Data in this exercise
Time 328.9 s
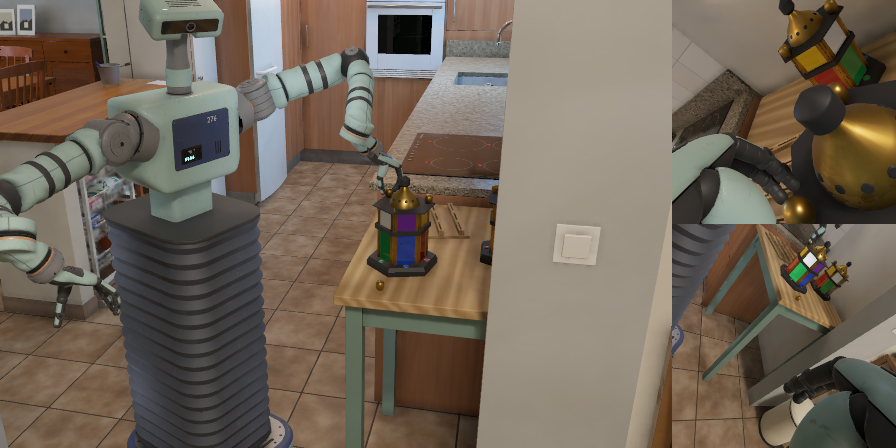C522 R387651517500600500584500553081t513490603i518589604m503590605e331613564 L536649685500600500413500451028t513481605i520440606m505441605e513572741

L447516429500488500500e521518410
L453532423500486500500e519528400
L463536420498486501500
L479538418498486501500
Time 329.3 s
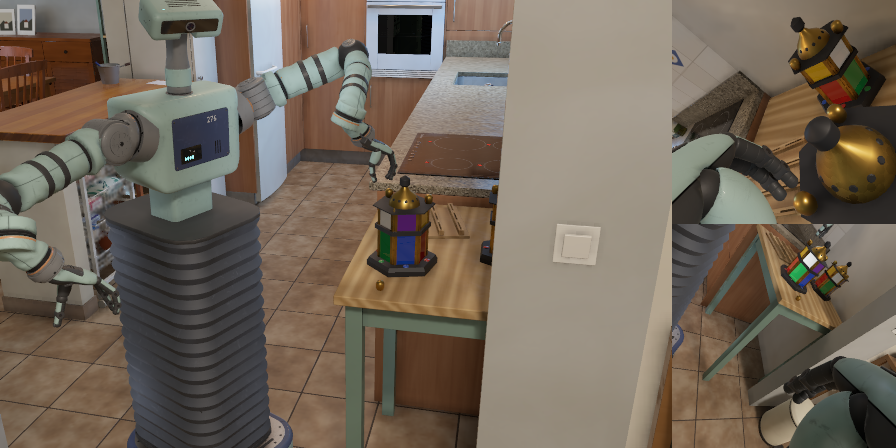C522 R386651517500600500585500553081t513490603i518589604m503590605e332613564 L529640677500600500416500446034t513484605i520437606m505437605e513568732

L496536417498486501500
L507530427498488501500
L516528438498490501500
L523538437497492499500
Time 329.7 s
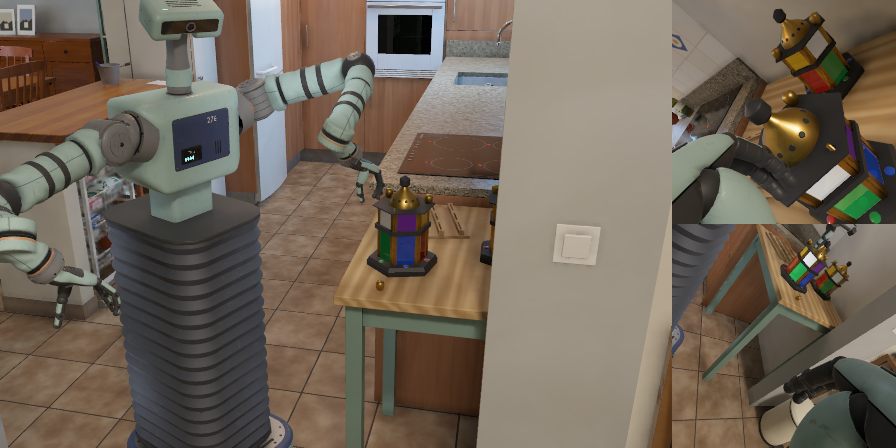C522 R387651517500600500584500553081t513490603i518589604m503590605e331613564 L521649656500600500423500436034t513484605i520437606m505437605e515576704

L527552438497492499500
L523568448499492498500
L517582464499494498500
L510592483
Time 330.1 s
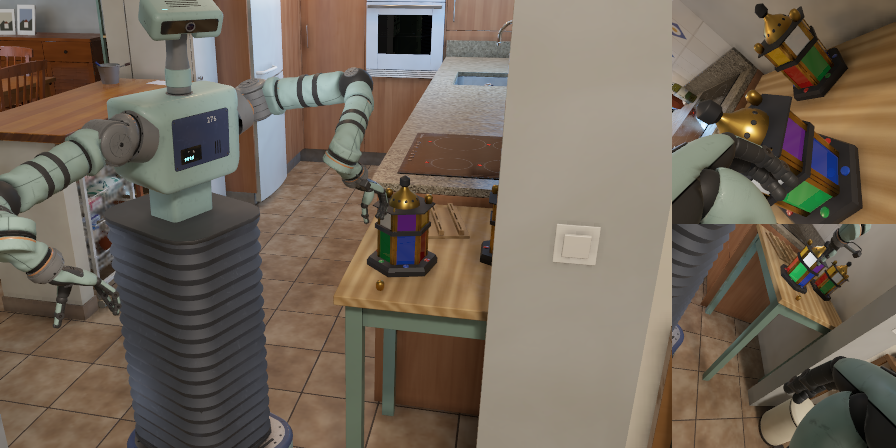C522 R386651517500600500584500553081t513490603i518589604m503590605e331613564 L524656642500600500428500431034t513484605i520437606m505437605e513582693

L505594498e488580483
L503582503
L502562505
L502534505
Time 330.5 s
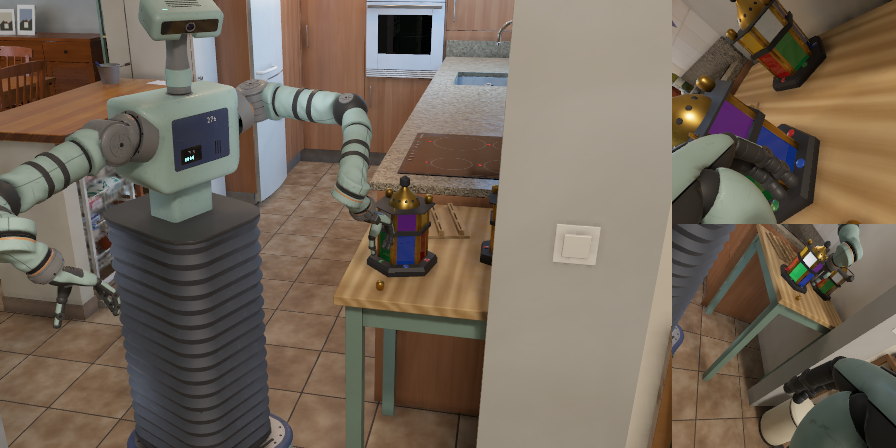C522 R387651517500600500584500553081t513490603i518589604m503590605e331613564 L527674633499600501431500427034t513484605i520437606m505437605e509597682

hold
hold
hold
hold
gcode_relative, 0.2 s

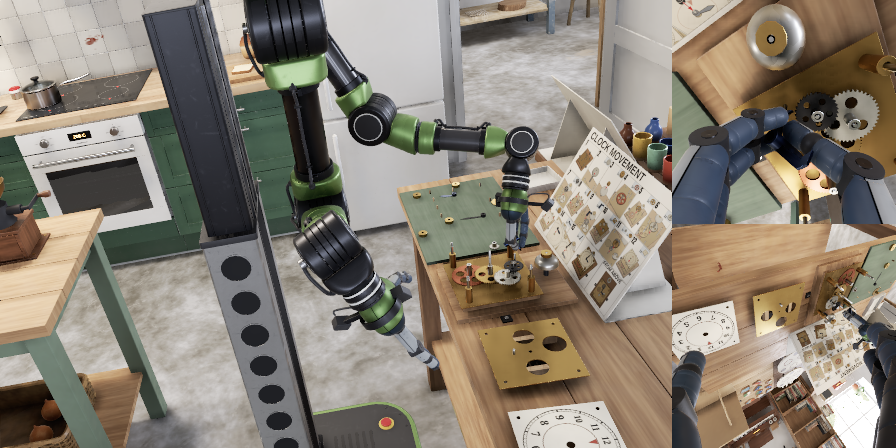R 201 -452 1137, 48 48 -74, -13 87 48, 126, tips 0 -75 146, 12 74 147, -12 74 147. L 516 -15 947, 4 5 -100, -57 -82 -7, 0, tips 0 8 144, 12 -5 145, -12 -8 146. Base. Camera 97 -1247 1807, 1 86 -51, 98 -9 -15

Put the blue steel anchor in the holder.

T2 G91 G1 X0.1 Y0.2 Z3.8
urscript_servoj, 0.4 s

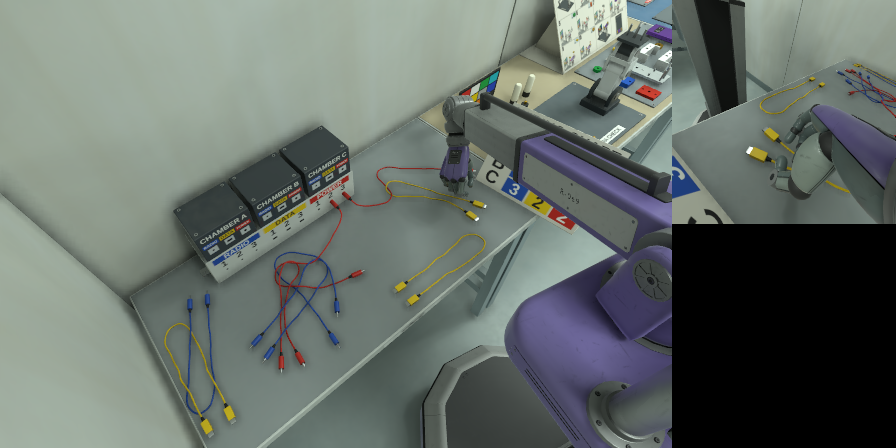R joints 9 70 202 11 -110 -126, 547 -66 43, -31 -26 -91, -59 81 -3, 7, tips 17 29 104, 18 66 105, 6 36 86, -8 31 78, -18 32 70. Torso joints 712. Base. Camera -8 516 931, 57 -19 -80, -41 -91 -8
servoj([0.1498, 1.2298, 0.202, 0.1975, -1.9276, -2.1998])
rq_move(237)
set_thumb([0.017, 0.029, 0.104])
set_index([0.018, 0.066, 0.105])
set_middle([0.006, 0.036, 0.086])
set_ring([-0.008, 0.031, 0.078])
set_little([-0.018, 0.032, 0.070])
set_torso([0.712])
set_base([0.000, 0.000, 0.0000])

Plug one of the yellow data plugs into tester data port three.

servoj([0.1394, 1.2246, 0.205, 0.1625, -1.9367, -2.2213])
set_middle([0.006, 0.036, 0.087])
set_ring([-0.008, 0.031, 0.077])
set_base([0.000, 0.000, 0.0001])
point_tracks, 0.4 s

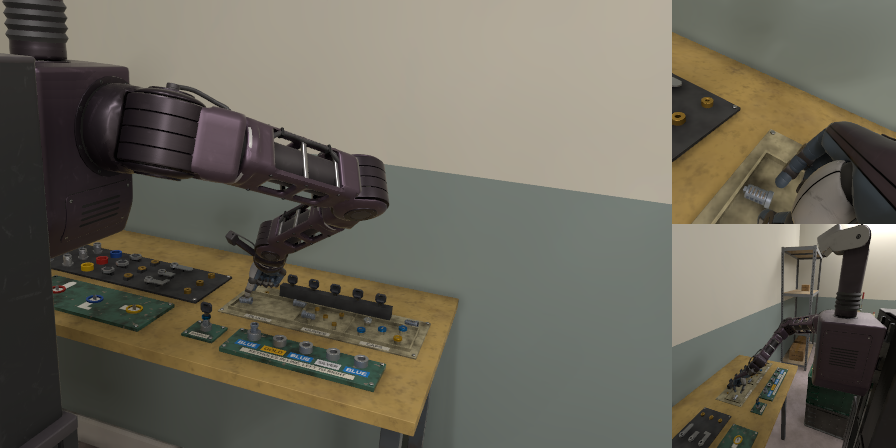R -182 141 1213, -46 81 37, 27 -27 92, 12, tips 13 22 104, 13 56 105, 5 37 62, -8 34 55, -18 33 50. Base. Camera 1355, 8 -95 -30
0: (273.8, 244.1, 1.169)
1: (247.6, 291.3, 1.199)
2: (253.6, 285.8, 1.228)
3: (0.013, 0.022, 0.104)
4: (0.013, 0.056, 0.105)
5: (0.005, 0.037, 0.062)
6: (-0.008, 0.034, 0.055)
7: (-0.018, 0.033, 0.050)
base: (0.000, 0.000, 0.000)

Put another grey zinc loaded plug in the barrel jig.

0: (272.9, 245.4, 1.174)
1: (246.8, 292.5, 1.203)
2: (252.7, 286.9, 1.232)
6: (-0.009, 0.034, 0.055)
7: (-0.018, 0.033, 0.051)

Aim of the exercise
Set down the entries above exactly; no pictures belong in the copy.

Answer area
Time 328.9 s
C522 R387651517500600500584500553081t513490603i518589604m503590605e331613564 L536649685500600500413500451028t513481605i520440606m505441605e513572741

L447516429500488500500e521518410
L453532423500486500500e519528400
L463536420498486501500
L479538418498486501500
Time 329.3 s
C522 R386651517500600500585500553081t513490603i518589604m503590605e332613564 L529640677500600500416500446034t513484605i520437606m505437605e513568732

L496536417498486501500
L507530427498488501500
L516528438498490501500
L523538437497492499500
Time 329.7 s
C522 R387651517500600500584500553081t513490603i518589604m503590605e331613564 L521649656500600500423500436034t513484605i520437606m505437605e515576704

L527552438497492499500
L523568448499492498500
L517582464499494498500
L510592483
Time 330.1 s
C522 R386651517500600500584500553081t513490603i518589604m503590605e331613564 L524656642500600500428500431034t513484605i520437606m505437605e513582693

L505594498e488580483
L503582503
L502562505
L502534505
Time 330.5 s
C522 R387651517500600500584500553081t513490603i518589604m503590605e331613564 L527674633499600501431500427034t513484605i520437606m505437605e509597682

hold
hold
hold
hold
gcode_relative, 0.2 s

R 201 -452 1137, 48 48 -74, -13 87 48, 126, tips 0 -75 146, 12 74 147, -12 74 147. L 516 -15 947, 4 5 -100, -57 -82 -7, 0, tips 0 8 144, 12 -5 145, -12 -8 146. Base. Camera 97 -1247 1807, 1 86 -51, 98 -9 -15

Put the blue steel anchor in the holder.

T2 G91 G1 X0.1 Y0.2 Z3.8
urscript_servoj, 0.4 s

R joints 9 70 202 11 -110 -126, 547 -66 43, -31 -26 -91, -59 81 -3, 7, tips 17 29 104, 18 66 105, 6 36 86, -8 31 78, -18 32 70. Torso joints 712. Base. Camera -8 516 931, 57 -19 -80, -41 -91 -8
servoj([0.1498, 1.2298, 0.202, 0.1975, -1.9276, -2.1998])
rq_move(237)
set_thumb([0.017, 0.029, 0.104])
set_index([0.018, 0.066, 0.105])
set_middle([0.006, 0.036, 0.086])
set_ring([-0.008, 0.031, 0.078])
set_little([-0.018, 0.032, 0.070])
set_torso([0.712])
set_base([0.000, 0.000, 0.0000])

Plug one of the yellow data plugs into tester data port three.

servoj([0.1394, 1.2246, 0.205, 0.1625, -1.9367, -2.2213])
set_middle([0.006, 0.036, 0.087])
set_ring([-0.008, 0.031, 0.077])
set_base([0.000, 0.000, 0.0001])
point_tracks, 0.4 s

R -182 141 1213, -46 81 37, 27 -27 92, 12, tips 13 22 104, 13 56 105, 5 37 62, -8 34 55, -18 33 50. Base. Camera 1355, 8 -95 -30
0: (273.8, 244.1, 1.169)
1: (247.6, 291.3, 1.199)
2: (253.6, 285.8, 1.228)
3: (0.013, 0.022, 0.104)
4: (0.013, 0.056, 0.105)
5: (0.005, 0.037, 0.062)
6: (-0.008, 0.034, 0.055)
7: (-0.018, 0.033, 0.050)
base: (0.000, 0.000, 0.000)

Put another grey zinc loaded plug in the barrel jig.

0: (272.9, 245.4, 1.174)
1: (246.8, 292.5, 1.203)
2: (252.7, 286.9, 1.232)
6: (-0.009, 0.034, 0.055)
7: (-0.018, 0.033, 0.051)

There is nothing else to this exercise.